In this tutorial, you’ll learn how to check the assumption that data in a dataset are distributed normally, meaning that they follow a Gaussian distribution. This is an incredibly important topic to understand, given how many statistical tests make the assumption that a distribution is normally distributed.
By the end of this tutorial, you’ll have learned the following:
- How to visually check whether your data are normally distributed using a histogram
- How to check if your data follows a Gaussian distribution using a Q-Q plot
- How to use two statistical tests, the Shapiro-Wilk test and the D’Agostino K2 test, to check whether your data are normally distributed
Let’s get started!
Table of Contents
Loading a Sample Dataset
To follow along with this tutorial, we’ll create two different datasets:
- A normally distributed dataset, allowing us to see what our tests look like when data follow a normal distribution, and
- A log-normally distributed dataset, which allows to see how our tests operate for non-normal data
We’ll use the scipy package to create both of these datasets. Take a look at the code block below, which is used to create two different distributions of data.
import math
import numpy as np
from scipy.stats import lognorm, norm
import matplotlib.pyplot as plt
np.random.seed(42)
%config InlineBackend.figure_format='retina'
# Generate a Normal Dataset
normal_data = norm(loc=0, scale=1).rvs(size=500)
# Generate a Log-Norm Dataset
lognorm_data = lognorm.rvs(s=0.4, scale=math.exp(1), size=500)
Now that we have two distributions, each with 500 data points, let’s dive into our first test of normality. If you wanted to create these distributions using NumPy, you can check out my tutorial on creating normal data using NumPy.
Using a Histogram to Check if a Distribution is Normally Distributed
One of the simplest ways to check if a dataset follows a normal distribution is to plot it using a histogram. A histogram divides a dataset into a specified number of groups, called bins. The data are then sorted into each bin and visualizes the count of the number of observations.
If a distribution has a Gaussian distribution, then the histogram will create a bell-shaped structure.
We can use the popular Matplotlib library to visualize our distributions. This can be done using the hist()
function, which allows us to pass in our arrays of data.
Let’s first take a look at our normal distribution, to see what our histogram looks like.
# Plotting a Normal Distribution Using a Histogram
plt.hist(normal_data, edgecolor='black', bins=25)
plt.title('Normal Distribution', weight='bold', size=18)
plt.show()
In the code block block above, we plotted the distribution and added a title to better illustrate what the data represents. This returns the following distribution:
We can see that the distribution follows a bell-shaped distribution, which we can assume to be normal based on our visual check.

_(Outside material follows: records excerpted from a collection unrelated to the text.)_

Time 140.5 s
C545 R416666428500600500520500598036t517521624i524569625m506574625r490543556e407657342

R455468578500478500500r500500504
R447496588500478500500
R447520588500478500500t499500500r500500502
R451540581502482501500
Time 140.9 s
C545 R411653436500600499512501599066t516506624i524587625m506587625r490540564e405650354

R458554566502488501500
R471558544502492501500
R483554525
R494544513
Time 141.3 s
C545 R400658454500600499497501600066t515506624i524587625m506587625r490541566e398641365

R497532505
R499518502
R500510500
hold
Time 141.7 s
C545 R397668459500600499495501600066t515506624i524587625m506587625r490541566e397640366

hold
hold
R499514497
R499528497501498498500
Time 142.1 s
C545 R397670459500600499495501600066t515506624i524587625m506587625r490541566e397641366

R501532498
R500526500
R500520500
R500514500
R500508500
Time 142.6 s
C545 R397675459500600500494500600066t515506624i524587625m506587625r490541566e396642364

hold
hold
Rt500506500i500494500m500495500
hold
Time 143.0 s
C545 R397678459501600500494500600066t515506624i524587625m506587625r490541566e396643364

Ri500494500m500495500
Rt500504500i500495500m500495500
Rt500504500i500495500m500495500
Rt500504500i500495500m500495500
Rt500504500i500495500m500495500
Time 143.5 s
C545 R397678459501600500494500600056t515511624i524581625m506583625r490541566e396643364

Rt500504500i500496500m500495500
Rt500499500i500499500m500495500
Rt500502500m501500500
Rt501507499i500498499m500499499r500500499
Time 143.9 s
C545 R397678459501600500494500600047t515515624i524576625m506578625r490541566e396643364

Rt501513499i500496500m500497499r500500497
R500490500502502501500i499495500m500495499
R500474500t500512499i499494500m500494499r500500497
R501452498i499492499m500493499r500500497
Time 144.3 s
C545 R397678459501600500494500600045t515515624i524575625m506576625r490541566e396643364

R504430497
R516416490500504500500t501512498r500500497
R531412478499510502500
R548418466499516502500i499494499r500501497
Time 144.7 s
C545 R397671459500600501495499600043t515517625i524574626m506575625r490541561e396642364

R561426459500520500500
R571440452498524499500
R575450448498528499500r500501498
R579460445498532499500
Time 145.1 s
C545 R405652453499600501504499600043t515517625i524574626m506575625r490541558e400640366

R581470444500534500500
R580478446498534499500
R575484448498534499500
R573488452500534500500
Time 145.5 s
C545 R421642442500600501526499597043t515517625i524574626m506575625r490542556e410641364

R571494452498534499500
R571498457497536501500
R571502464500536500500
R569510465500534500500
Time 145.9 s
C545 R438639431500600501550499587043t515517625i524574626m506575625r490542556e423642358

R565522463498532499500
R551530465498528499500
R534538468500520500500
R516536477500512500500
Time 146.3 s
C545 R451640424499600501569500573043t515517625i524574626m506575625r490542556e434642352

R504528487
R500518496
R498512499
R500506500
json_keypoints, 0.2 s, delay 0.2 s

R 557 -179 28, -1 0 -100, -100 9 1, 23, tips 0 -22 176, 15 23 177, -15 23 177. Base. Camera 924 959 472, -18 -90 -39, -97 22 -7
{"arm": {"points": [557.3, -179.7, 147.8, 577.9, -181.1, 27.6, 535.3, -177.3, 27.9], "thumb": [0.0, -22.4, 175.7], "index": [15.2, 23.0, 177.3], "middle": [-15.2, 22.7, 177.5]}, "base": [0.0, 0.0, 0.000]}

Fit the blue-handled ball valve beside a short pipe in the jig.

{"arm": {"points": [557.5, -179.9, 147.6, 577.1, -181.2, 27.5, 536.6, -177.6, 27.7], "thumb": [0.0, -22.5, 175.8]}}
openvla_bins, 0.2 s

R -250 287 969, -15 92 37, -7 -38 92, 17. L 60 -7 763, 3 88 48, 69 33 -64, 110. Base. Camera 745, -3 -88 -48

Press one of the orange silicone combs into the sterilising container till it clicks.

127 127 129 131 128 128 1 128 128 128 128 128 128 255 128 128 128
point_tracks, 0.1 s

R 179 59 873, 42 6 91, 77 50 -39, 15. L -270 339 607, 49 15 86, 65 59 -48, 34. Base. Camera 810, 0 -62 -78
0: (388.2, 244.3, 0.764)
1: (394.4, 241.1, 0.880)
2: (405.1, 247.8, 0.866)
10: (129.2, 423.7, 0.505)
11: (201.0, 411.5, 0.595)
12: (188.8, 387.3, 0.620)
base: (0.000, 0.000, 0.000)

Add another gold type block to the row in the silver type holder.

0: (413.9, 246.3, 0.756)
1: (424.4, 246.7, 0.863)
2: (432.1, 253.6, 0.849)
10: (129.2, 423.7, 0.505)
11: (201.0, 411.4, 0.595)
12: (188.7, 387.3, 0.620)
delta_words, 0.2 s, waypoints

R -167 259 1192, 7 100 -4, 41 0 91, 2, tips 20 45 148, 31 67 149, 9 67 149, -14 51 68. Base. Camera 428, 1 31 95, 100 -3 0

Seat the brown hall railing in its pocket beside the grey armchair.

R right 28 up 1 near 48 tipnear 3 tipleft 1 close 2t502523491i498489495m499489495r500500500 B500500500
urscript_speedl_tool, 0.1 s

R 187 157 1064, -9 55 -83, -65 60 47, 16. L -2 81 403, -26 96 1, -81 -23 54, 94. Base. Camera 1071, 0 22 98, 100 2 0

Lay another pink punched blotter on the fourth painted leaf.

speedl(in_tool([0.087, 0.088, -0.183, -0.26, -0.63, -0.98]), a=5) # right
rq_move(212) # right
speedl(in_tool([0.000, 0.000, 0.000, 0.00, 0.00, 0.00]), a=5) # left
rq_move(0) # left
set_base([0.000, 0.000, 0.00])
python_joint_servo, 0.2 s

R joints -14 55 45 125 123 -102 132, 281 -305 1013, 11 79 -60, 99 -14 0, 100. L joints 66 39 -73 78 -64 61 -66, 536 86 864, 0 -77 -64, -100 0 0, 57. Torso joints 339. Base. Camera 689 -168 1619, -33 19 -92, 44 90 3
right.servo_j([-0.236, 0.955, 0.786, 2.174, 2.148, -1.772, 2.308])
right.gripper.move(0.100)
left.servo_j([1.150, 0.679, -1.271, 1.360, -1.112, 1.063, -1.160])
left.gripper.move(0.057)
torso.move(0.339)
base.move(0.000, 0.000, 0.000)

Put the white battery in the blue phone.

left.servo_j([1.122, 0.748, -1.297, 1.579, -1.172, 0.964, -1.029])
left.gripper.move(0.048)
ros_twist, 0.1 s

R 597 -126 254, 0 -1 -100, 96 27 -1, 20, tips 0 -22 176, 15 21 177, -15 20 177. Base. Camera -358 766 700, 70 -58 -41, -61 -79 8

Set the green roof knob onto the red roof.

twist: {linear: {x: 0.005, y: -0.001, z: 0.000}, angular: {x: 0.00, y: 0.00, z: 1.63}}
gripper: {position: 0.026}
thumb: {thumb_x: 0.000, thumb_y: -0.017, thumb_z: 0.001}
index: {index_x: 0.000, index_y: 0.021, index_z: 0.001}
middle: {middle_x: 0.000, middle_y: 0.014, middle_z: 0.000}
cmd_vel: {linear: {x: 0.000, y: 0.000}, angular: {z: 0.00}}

Let’s now take a look at what the non-normal distribution looks like:
# Plotting a Log-Normal Distribution Using a Histogram
plt.hist(lognorm_data, edgecolor='black', bins=25)
plt.title('Log-Normal Distribution', weight='bold', size=18)
plt.show()
We followed a similar approach to our normally-distribution to plot our log-normal distribution.
This returns the following histogram:
We can see that this dataset doesn’t follow the common bell-shaped distribution, indicating that the data don’t follow a normal distribution.
Using a Q-Q Plot to Check if a Distribution is Normally Distributed
A common plot used to check if data are normally distributed is a Quantile-Quantile plot (or Q-Q plot, for short).
A QQ plot, or Quantile-Quantile plot, is a visual tool in statistics for comparing two datasets, typically your actual data and a theoretical distribution like the normal distribution. First, both datasets are sorted, and percentiles are calculated for each data point to determine where they stand relative to the rest.
Then, a QQ plot is created by plotting the percentiles of your actual data on the x-axis and those of the theoretical distribution on the y-axis. If the points in the plot form a straight line, it suggests your data closely matches the theoretical distribution, while deviations from the line indicate differences. This plot is useful for assessing goodness-of-fit, detecting outliers, and understanding the distribution of your data.
In Python, we can create a Q-Q plot using the qqplot() function in statsmodel. The function takes the data distribution as its input and, by default, assumes that we want to compare it to the normal distribution. We can add the comparison line by passing in line='s'
.
Let’s take a look at how we can use the Q-Q plot to see how normal our line is:
# Creating a Q-Q Plot for Normal Data
import statsmodels.api as sm
fig = sm.qqplot(normal_data, line='s')
fig.suptitle('Plotting a qqplot for Normal Data', weight='bold')
plt.show()
In the code block above, we imported the required library. We then used the qqplot()
function to create our Quantile-Quantile plot. Let’s take a look at what this plot looks like:
We can see that while the scatterplot doesn’t conform perfectly to the line, the data follows a more or less normal distribution.
Let’s take a look at how we can plot the q-q plot for our log-normal distribution to see what the results look like.
# Creating a Q-Q Plot for Log-Normal Data
import statsmodels.api as sm
fig = sm.qqplot(lognorm_data, line='s')
fig.suptitle('Plotting a qqplot for Log-Normal Data', weight='bold')
plt.show()
Running the code block above returns the image below.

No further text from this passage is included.